DENNIS PATRICK: STOCKHOLDERS RESIST!

This year Georgia passed an updated voting law. Woke corporations -- baseball included -- stomped out of Georgia in a hissy fit. In 2020 Georgia passed pro-life legislation. More than 180 CEOs advertised in the New York Times declaring that pro-life laws are “bad for business.” Consequently, film studios threatened to stop filming in Georgia. In 2016 hundreds of companies threatened to leave Georgia after its legislature passed a religious freedom bill.

Dozens of major American corporations fund Planned Parenthood. Major American companies support policies restricting the Second Amendment. Corporations donate big dollars to the Southern Poverty Law Center (SPLC). In turn, the SPLC then uses the money to squelch conservative voices and fundraising.
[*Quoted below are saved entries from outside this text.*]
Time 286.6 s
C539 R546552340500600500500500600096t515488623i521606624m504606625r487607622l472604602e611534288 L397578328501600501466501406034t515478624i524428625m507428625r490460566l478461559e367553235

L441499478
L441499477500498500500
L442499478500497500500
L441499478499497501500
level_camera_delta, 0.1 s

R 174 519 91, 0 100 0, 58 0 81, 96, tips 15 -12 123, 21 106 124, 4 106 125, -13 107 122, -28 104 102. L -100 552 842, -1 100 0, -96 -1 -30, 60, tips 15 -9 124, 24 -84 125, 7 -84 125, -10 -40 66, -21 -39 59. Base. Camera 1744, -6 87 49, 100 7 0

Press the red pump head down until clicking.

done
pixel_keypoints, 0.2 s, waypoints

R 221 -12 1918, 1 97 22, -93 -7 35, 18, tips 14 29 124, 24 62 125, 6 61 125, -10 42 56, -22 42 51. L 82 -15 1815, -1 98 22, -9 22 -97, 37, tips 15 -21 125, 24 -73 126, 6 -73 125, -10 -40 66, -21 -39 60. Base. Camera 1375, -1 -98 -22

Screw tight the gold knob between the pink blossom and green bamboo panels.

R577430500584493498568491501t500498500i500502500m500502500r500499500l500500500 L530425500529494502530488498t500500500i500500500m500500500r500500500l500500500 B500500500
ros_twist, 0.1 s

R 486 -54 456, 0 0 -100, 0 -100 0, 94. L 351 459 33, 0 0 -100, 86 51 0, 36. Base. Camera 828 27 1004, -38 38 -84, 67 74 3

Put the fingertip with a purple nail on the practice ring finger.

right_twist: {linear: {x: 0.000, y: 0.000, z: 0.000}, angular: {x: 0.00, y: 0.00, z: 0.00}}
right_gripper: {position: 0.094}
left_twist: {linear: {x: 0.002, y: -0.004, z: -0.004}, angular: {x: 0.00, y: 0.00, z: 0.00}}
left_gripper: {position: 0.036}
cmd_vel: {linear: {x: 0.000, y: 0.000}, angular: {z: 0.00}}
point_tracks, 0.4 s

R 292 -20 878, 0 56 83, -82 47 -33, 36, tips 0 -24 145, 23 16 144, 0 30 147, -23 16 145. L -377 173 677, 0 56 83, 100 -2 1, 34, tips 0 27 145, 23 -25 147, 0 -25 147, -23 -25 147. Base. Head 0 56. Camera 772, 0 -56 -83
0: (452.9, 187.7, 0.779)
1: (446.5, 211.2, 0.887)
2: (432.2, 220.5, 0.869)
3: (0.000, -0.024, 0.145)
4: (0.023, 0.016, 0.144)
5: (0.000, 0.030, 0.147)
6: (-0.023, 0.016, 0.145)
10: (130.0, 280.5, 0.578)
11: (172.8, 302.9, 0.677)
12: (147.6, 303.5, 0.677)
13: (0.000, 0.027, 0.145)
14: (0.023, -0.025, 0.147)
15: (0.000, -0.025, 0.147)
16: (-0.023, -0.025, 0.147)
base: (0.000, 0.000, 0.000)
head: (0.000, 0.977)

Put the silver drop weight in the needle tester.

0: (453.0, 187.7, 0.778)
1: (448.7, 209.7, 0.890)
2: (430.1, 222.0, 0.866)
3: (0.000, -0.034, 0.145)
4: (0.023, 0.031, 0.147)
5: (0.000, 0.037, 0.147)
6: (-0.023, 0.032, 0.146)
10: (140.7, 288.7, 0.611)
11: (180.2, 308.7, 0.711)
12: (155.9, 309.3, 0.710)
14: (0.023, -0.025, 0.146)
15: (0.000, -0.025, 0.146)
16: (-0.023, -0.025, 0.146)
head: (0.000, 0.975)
Likewise, media “cancels” political opponents they deem speaking too freely against media allies. Corporations behave destructively in response to state legislative affairs.

Increasingly, American businesses play a major role in shaping American politics. Conservatives must realize that liberals dominate votes at annual shareholders’ meetings. The result? Corporate America marches left ignoring Middle America. Much of corporate behavior is the result of the left’s methodical shareholder pressure campaigns and these campaigns are yielding record support.

When it comes to voting, most Americans instinctively think of large national elections that occur in November. Beyond the federal, state, or local elections there is the franchise granted to corporate stockholders. Typically, a stockholder is entitled to one vote for every share of stock owned.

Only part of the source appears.